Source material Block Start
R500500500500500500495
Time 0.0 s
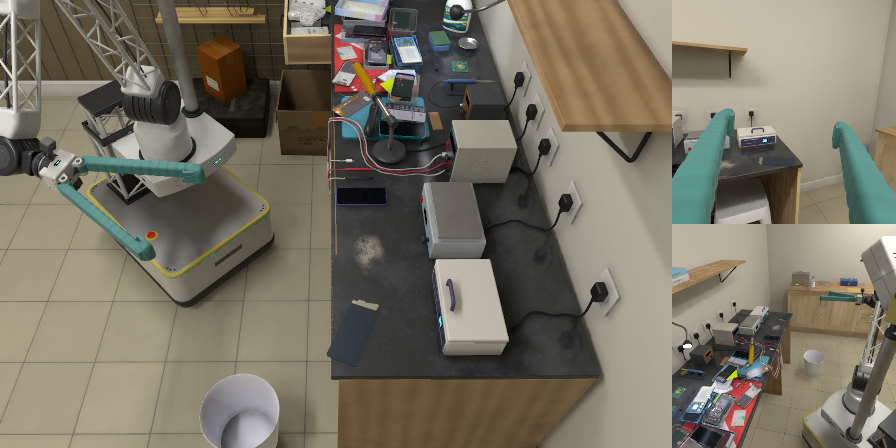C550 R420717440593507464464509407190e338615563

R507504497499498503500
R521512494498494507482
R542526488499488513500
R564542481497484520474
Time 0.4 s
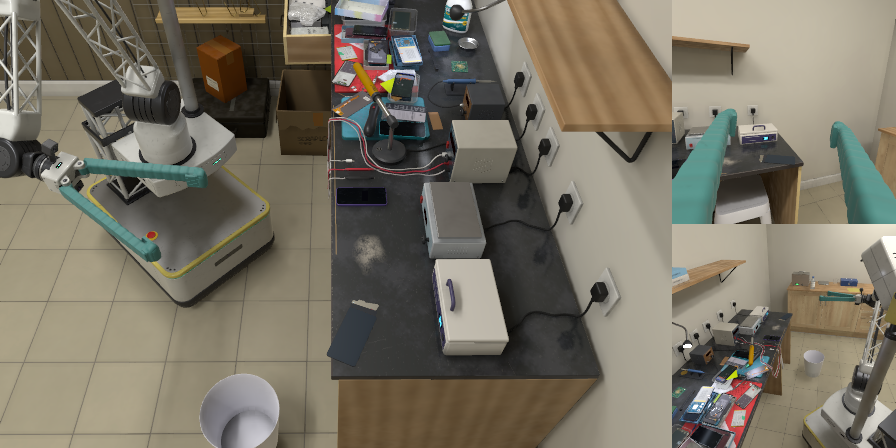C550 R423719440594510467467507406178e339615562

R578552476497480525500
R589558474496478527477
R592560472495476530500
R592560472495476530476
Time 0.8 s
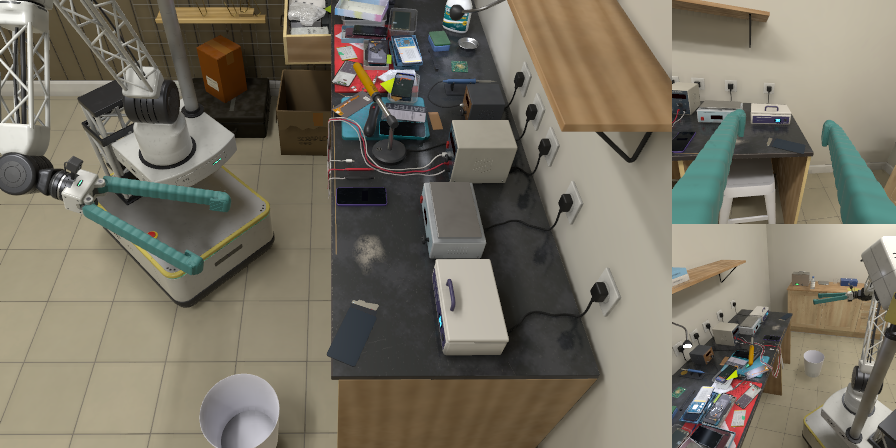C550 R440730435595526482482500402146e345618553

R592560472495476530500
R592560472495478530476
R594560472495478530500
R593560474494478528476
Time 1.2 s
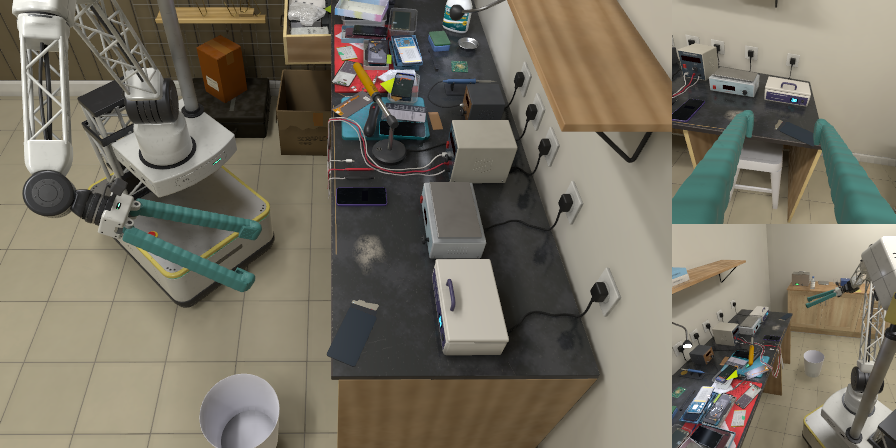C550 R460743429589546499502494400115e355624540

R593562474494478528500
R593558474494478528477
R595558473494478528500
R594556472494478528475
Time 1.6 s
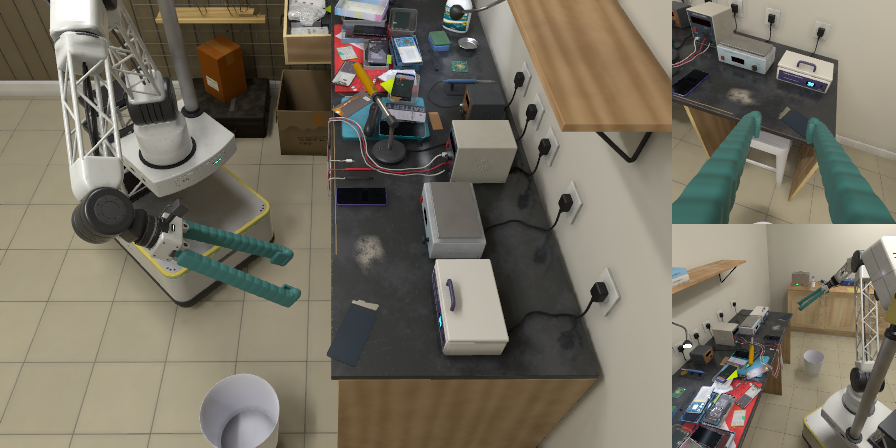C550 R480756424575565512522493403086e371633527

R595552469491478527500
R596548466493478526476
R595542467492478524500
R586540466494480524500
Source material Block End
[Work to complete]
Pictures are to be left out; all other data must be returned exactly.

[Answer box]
R500500500500500500495
Time 0.0 s
C550 R420717440593507464464509407190e338615563

R507504497499498503500
R521512494498494507482
R542526488499488513500
R564542481497484520474
Time 0.4 s
C550 R423719440594510467467507406178e339615562

R578552476497480525500
R589558474496478527477
R592560472495476530500
R592560472495476530476
Time 0.8 s
C550 R440730435595526482482500402146e345618553

R592560472495476530500
R592560472495478530476
R594560472495478530500
R593560474494478528476
Time 1.2 s
C550 R460743429589546499502494400115e355624540

R593562474494478528500
R593558474494478528477
R595558473494478528500
R594556472494478528475
Time 1.6 s
C550 R480756424575565512522493403086e371633527

R595552469491478527500
R596548466493478526476
R595542467492478524500
R586540466494480524500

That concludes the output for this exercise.